Israel summons Spanish envoy, recalls own ambassador after Madrid criticizes Gaza war
Spain’s PM said he had ‘serious doubts’ Israel was complying with international humanitarian law; Netanyahu calls remarks ‘outrageous’
Foreign Minister Eli Cohen announced on Thursday that he would recall the country’s ambassador to Madrid after Spanish Prime Minister Pedro Sanchez said he had “serious doubt” over the legality of Israel’s war with Hamas in Gaza.
“Because of the outrageous remarks by the Spanish prime minister, who again repeated baseless claims, I have decided to summon the Israeli ambassador in Spain for consultations in Jerusalem,” Cohen wrote on X, formerly Twitter.

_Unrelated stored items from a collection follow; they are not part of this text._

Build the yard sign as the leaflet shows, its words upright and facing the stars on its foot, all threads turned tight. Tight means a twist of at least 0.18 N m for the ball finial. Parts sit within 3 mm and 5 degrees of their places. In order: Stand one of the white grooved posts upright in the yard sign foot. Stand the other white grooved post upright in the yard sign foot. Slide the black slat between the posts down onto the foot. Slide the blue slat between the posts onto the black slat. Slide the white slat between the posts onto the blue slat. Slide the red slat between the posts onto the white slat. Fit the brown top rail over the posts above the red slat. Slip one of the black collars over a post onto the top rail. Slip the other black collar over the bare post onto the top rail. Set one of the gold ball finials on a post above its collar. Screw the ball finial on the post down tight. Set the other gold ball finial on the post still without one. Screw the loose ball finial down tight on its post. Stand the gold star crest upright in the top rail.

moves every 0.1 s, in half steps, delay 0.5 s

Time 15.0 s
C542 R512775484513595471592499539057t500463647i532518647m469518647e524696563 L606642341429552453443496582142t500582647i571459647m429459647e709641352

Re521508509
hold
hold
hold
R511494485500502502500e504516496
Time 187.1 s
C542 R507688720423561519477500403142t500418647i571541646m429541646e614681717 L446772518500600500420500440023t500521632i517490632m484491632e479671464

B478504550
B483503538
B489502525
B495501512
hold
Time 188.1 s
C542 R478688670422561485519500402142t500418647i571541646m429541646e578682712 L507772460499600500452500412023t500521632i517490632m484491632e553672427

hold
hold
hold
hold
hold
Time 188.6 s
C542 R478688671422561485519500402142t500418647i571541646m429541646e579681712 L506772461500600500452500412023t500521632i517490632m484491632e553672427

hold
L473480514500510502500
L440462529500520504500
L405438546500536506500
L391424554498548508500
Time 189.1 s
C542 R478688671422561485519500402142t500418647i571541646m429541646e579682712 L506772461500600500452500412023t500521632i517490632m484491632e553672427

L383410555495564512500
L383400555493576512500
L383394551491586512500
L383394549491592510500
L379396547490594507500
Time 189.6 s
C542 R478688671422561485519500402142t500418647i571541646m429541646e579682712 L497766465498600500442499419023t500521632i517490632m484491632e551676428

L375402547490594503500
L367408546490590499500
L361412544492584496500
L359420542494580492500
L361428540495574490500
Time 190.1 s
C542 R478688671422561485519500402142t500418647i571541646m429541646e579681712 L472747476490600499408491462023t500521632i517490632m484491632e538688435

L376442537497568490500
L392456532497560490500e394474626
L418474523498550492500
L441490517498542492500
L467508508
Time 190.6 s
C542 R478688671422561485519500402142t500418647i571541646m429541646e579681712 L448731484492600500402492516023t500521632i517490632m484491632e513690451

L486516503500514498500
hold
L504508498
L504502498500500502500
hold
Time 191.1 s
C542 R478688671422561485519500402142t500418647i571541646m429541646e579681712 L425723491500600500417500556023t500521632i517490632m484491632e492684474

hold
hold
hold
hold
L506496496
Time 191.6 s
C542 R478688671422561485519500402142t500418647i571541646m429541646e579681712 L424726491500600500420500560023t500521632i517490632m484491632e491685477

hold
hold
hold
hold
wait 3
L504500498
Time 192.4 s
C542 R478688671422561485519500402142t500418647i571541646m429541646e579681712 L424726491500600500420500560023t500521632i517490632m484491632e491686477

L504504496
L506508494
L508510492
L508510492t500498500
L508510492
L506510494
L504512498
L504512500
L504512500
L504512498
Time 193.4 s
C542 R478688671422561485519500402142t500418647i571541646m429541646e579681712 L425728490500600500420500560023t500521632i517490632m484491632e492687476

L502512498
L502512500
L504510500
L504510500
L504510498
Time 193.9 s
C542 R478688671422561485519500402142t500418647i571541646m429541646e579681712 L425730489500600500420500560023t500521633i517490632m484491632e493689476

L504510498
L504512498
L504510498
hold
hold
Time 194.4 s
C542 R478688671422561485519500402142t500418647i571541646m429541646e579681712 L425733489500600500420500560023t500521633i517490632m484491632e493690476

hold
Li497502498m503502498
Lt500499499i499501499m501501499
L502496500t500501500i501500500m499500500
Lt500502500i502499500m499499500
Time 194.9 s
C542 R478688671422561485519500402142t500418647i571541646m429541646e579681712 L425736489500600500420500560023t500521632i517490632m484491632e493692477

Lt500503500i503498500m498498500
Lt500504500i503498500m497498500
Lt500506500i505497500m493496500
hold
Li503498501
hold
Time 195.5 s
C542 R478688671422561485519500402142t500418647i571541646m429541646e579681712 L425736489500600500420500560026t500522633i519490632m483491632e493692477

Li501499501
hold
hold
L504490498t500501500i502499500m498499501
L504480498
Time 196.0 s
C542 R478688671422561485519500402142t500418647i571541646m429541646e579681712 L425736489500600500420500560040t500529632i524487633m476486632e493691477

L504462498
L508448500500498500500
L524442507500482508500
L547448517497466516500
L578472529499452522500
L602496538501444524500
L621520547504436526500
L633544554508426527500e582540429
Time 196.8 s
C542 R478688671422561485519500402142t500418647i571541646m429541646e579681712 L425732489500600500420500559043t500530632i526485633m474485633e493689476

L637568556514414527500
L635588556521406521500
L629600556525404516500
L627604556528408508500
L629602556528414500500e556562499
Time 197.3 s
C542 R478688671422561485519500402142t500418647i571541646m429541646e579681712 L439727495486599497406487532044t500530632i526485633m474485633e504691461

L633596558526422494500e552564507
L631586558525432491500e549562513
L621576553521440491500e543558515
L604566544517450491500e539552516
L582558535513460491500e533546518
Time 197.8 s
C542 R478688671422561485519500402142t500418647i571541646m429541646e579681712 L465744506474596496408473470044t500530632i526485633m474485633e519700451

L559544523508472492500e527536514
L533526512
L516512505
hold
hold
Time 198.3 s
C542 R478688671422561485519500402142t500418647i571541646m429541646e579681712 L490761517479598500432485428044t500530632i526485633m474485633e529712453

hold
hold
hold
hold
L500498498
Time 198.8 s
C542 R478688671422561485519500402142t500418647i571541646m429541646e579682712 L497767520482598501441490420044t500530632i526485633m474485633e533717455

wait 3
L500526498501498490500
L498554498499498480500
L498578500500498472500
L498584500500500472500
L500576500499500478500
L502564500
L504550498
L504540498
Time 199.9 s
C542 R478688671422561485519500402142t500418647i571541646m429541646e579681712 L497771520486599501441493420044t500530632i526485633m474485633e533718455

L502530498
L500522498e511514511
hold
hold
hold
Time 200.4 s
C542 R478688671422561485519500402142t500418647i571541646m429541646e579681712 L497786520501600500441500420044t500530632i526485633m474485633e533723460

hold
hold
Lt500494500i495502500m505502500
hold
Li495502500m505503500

Spain’s ambassador to Israel will also be summoned for a reprimand over Sanchez’s comments, which came several hours after Hamas claimed responsibility for a Jerusalem shooting attack in which three Israelis were killed and six were injured.
The Prime Minister’s Office said in a statement that Prime Minister Benjamin Netanyahu had instructed Cohen to summon the envoy after the Spanish premier’s “shameful remark on a day in which Hamas terrorists murdered Israelis in our capital Jerusalem.”
In an interview with Spanish state-owned broadcaster TVE on Thursday, Sanchez said, according to a translation by Reuters: “The footage we are seeing and the growing numbers of children dying — I have serious doubt [Israel] is complying with international humanitarian law.”
In the same interview, Sánchez urged the European Union to recognize a Palestinian state, claiming it would help end the current conflict and “stabilize” the region.
“It is obvious that we must find a political solution to put an end to this crisis and this solution requires, in my opinion, the recognition of the Palestinian state,” he said. “It is in Europe’s interest to address this issue out of moral conviction because what we are seeing in Gaza is not acceptable.”
Israel’s war with Hamas in Gaza was triggered by the terror group’s deadly onslaught on October 7 in which thousands of terrorists burst through the Gaza border into Israel, killing more than 1,200 people amid horrific brutality and taking some 240 hostages.
In response, Israel launched an aerial campaign and subsequent ground operation, vowing to eliminate the terror group and end its 16-year rule in the Gaza Strip.
The Hamas-run health ministry in Gaza has said that more than 15,000 Palestinians have been killed since October 7, most of them civilians. These numbers cannot be independently verified and are believed to include members of Hamas and other terror groups, as well as Gazan civilians killed by misfired Palestinian rockets.
Spain’s ambassador was previously summoned by the Israeli government for a reprimand on November 24 over a separate incident. Then, both he and the Belgian envoy were called in following remarks by Sánchez and his Belgian counterpart Alexander de Croo on the war.
The two leaders appeared at Egypt’s Rafah crossing on the first day of the temporary Gaza truce, just as the first group of Israeli hostages was set for release, and held a press conference in which they criticized the Jewish state for the suffering of Palestinian civilians.
Sánchez said then that “the indiscriminate killing of civilians, including thousands of boys and girls, is completely unacceptable.”
De Croo warned that “a military operation needs to respect international humanitarian law. The killing of civilians needs to stop now. Way too many people have died. The destruction of Gaza is unacceptable.”